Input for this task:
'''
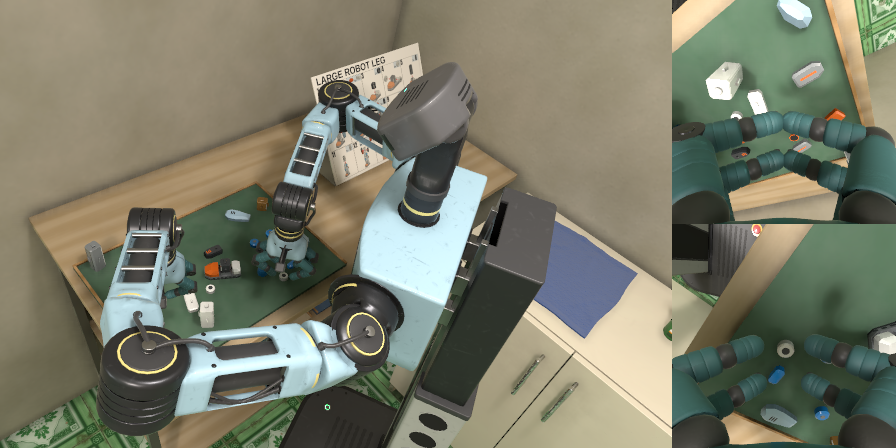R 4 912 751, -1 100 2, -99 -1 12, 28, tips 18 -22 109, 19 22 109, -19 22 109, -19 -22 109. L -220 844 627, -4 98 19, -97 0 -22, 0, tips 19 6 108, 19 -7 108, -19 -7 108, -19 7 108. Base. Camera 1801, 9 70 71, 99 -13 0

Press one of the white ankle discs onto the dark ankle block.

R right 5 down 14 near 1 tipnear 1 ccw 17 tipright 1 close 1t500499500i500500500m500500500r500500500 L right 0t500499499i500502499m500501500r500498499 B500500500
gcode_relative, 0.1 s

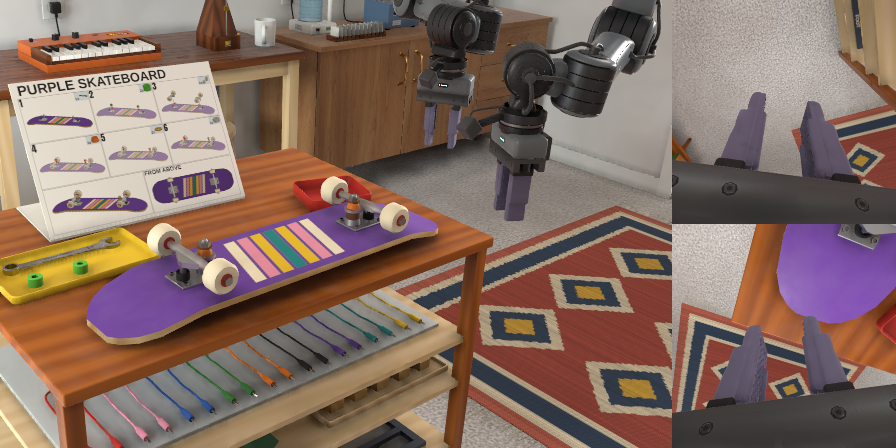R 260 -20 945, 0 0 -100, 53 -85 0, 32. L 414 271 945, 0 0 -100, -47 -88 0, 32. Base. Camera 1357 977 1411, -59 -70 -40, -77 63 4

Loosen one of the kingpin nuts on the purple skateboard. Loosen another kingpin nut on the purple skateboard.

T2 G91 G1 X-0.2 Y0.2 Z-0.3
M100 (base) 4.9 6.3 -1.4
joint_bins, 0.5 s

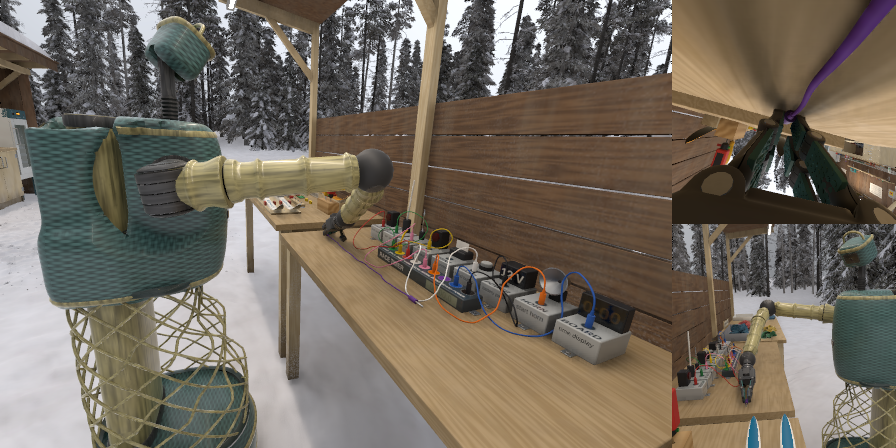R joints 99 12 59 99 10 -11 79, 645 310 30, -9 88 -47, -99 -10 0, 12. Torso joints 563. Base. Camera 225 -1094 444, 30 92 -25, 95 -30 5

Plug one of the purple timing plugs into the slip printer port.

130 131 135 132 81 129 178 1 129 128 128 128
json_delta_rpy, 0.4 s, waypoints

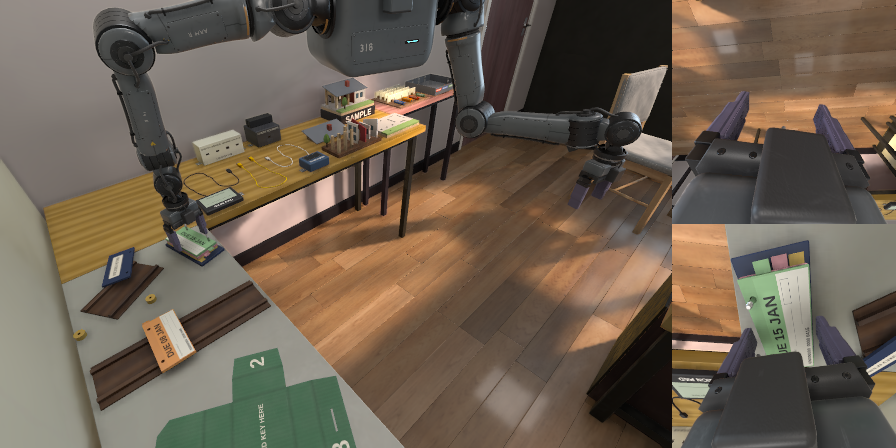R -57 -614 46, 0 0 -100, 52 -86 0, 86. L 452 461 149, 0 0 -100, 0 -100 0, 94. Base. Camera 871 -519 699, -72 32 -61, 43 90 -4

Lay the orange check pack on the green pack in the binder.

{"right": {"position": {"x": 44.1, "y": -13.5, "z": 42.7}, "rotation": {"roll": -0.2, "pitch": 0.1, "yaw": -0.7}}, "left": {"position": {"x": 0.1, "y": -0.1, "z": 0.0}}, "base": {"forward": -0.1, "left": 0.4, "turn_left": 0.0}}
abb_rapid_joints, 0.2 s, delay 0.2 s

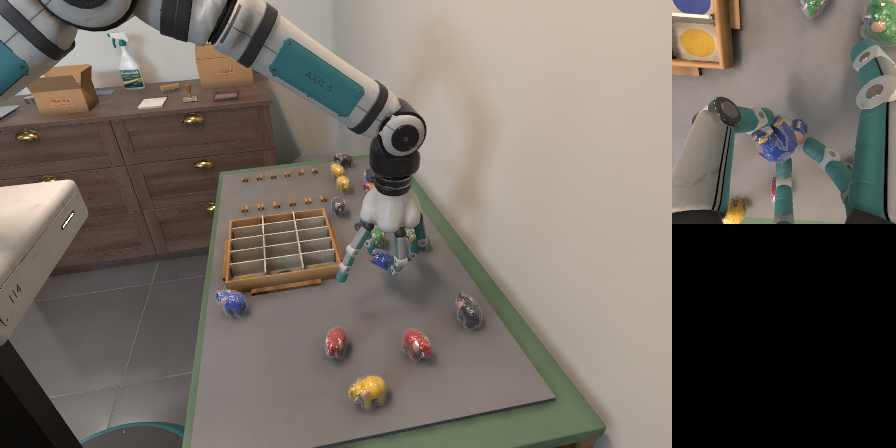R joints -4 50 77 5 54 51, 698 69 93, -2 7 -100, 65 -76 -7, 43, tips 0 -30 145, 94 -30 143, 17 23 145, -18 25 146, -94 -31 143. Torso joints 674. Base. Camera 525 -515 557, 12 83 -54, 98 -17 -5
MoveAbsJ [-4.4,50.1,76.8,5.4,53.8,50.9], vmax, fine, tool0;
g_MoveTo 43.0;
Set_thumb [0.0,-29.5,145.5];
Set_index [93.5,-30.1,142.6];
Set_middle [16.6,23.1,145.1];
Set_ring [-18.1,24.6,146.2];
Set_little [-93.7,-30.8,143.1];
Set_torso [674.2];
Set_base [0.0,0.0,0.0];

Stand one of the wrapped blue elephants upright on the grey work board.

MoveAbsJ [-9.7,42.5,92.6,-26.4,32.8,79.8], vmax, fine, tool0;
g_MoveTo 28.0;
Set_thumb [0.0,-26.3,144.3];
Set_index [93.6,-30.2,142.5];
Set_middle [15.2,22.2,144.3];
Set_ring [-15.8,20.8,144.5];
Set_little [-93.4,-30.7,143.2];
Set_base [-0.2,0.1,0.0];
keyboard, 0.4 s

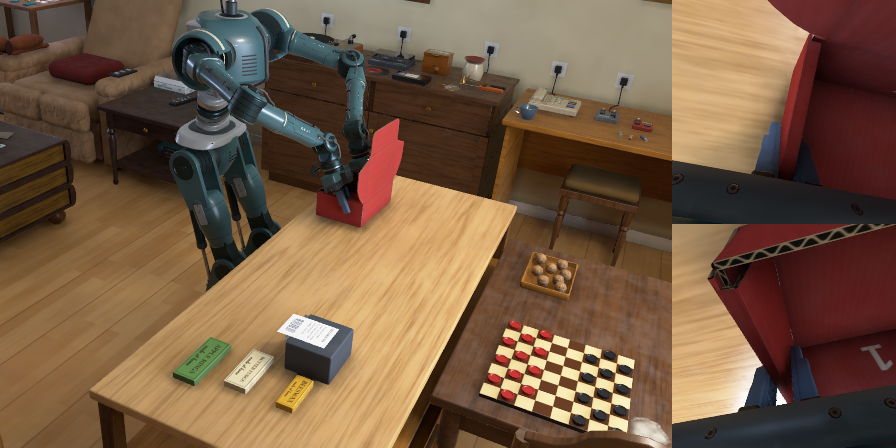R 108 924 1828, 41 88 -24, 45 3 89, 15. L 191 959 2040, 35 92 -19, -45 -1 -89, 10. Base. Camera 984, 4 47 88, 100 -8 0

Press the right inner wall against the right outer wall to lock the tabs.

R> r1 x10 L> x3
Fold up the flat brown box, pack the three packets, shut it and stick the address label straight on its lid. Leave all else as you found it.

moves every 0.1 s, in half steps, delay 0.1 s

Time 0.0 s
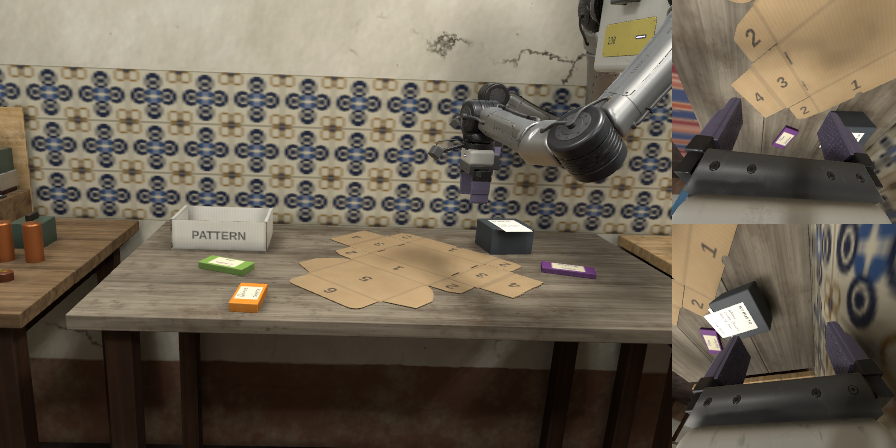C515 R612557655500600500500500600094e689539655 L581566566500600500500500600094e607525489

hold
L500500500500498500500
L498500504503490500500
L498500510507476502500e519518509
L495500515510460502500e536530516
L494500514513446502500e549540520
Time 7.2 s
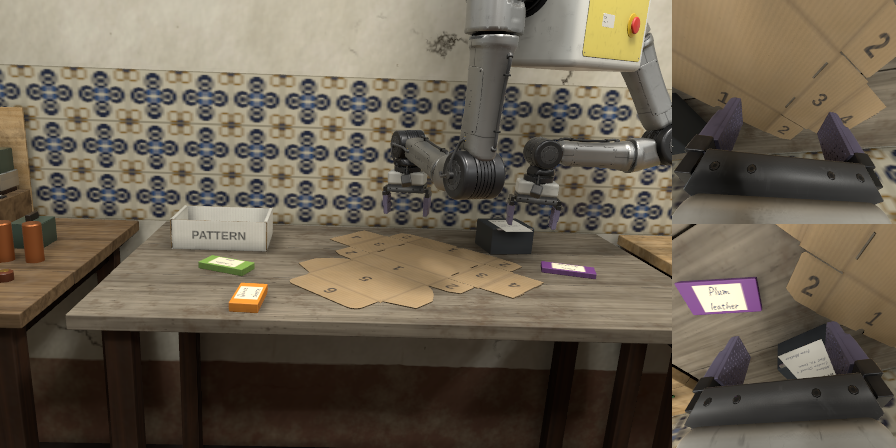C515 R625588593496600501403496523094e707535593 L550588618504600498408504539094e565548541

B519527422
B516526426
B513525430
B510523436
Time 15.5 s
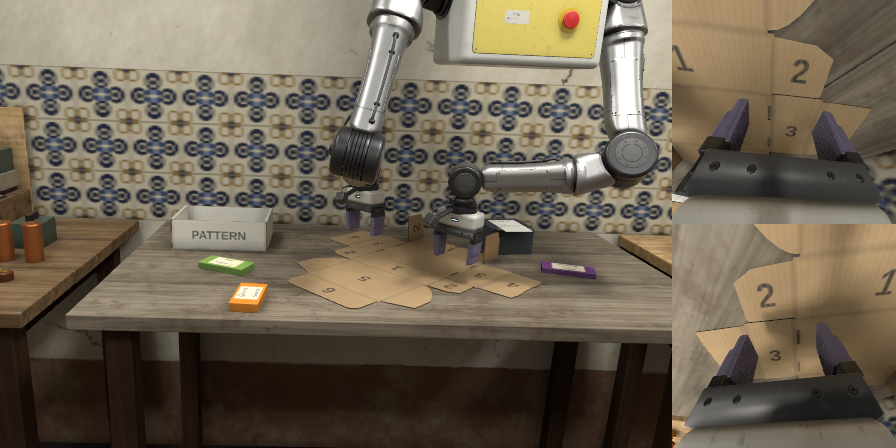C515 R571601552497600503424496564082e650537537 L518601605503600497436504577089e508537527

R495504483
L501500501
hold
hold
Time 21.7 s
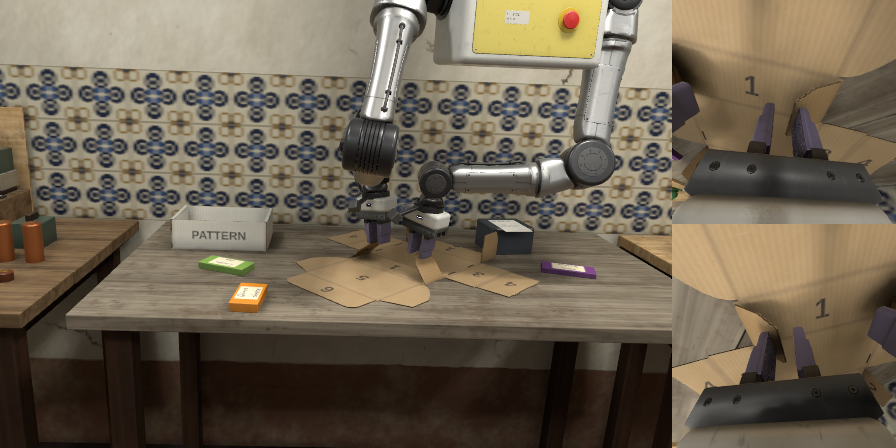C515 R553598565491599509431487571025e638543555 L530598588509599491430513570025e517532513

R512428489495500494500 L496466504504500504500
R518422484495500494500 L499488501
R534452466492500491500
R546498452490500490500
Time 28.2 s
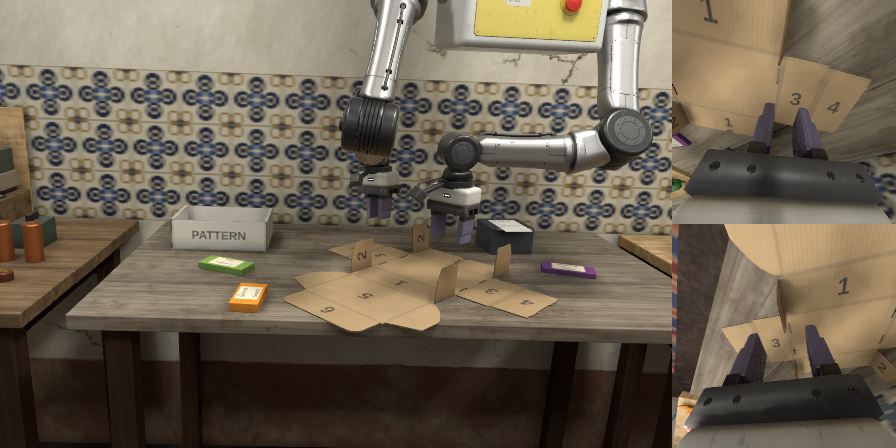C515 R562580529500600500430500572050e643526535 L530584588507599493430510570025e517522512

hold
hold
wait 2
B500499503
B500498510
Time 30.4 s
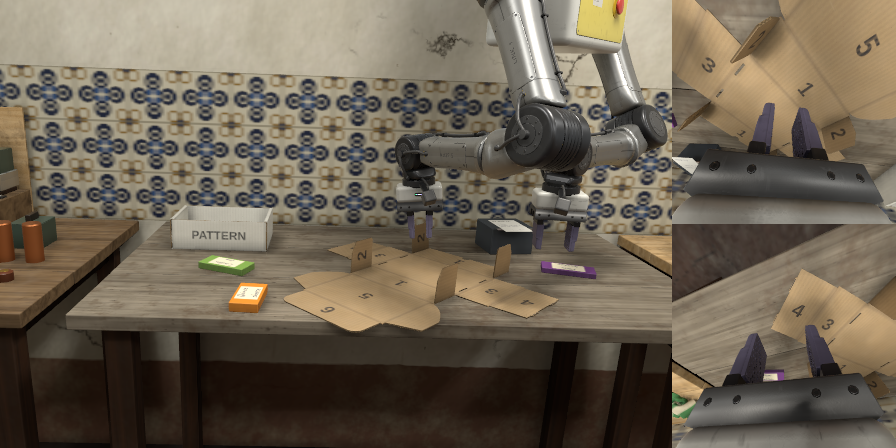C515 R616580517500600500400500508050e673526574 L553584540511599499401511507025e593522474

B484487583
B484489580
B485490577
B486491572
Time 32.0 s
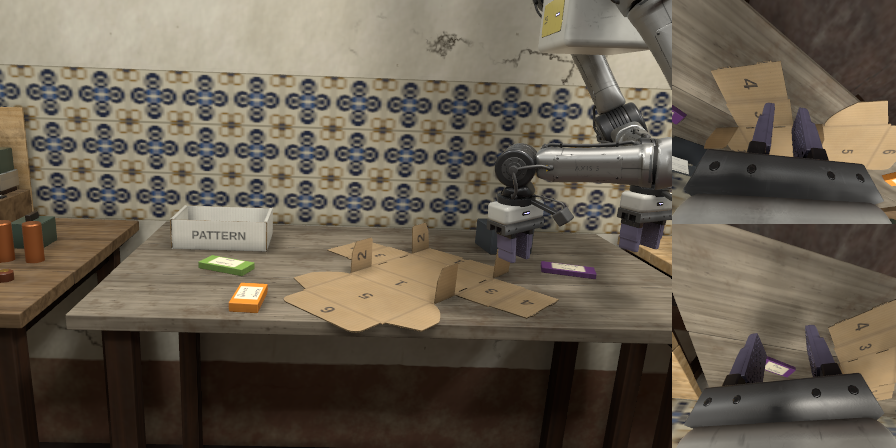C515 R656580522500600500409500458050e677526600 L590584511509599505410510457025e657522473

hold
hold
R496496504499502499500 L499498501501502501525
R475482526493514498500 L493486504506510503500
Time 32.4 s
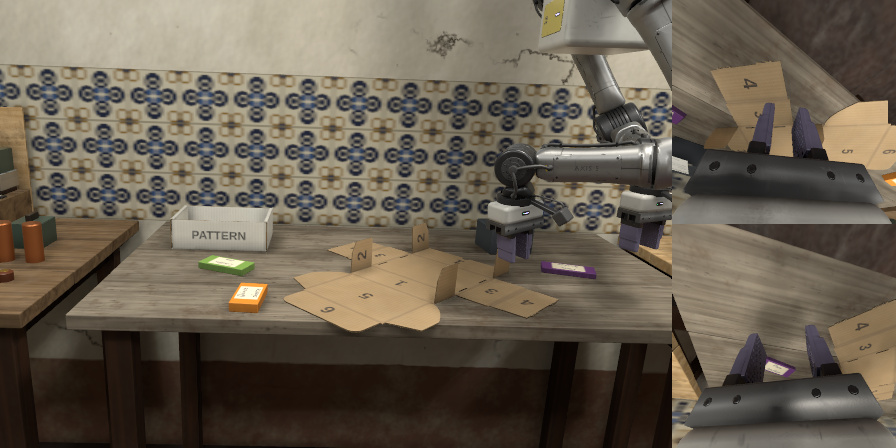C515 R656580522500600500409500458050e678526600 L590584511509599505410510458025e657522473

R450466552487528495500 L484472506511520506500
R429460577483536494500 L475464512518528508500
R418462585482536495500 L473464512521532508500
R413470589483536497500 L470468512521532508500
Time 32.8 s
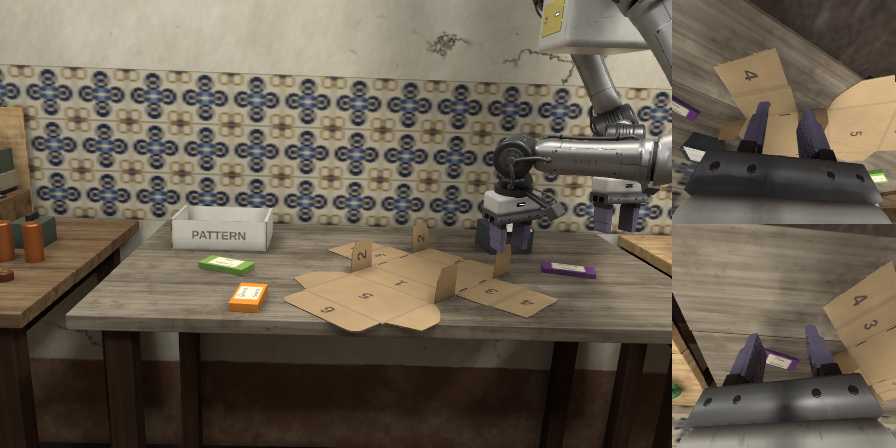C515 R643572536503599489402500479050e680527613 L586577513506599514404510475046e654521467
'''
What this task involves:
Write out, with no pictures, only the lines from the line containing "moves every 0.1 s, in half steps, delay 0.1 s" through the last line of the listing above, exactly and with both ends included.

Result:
moves every 0.1 s, in half steps, delay 0.1 s

Time 0.0 s
C515 R612557655500600500500500600094e689539655 L581566566500600500500500600094e607525489

hold
L500500500500498500500
L498500504503490500500
L498500510507476502500e519518509
L495500515510460502500e536530516
L494500514513446502500e549540520
Time 7.2 s
C515 R625588593496600501403496523094e707535593 L550588618504600498408504539094e565548541

B519527422
B516526426
B513525430
B510523436
Time 15.5 s
C515 R571601552497600503424496564082e650537537 L518601605503600497436504577089e508537527

R495504483
L501500501
hold
hold
Time 21.7 s
C515 R553598565491599509431487571025e638543555 L530598588509599491430513570025e517532513

R512428489495500494500 L496466504504500504500
R518422484495500494500 L499488501
R534452466492500491500
R546498452490500490500
Time 28.2 s
C515 R562580529500600500430500572050e643526535 L530584588507599493430510570025e517522512

hold
hold
wait 2
B500499503
B500498510
Time 30.4 s
C515 R616580517500600500400500508050e673526574 L553584540511599499401511507025e593522474

B484487583
B484489580
B485490577
B486491572
Time 32.0 s
C515 R656580522500600500409500458050e677526600 L590584511509599505410510457025e657522473

hold
hold
R496496504499502499500 L499498501501502501525
R475482526493514498500 L493486504506510503500
Time 32.4 s
C515 R656580522500600500409500458050e678526600 L590584511509599505410510458025e657522473

R450466552487528495500 L484472506511520506500
R429460577483536494500 L475464512518528508500
R418462585482536495500 L473464512521532508500
R413470589483536497500 L470468512521532508500
Time 32.8 s
C515 R643572536503599489402500479050e680527613 L586577513506599514404510475046e654521467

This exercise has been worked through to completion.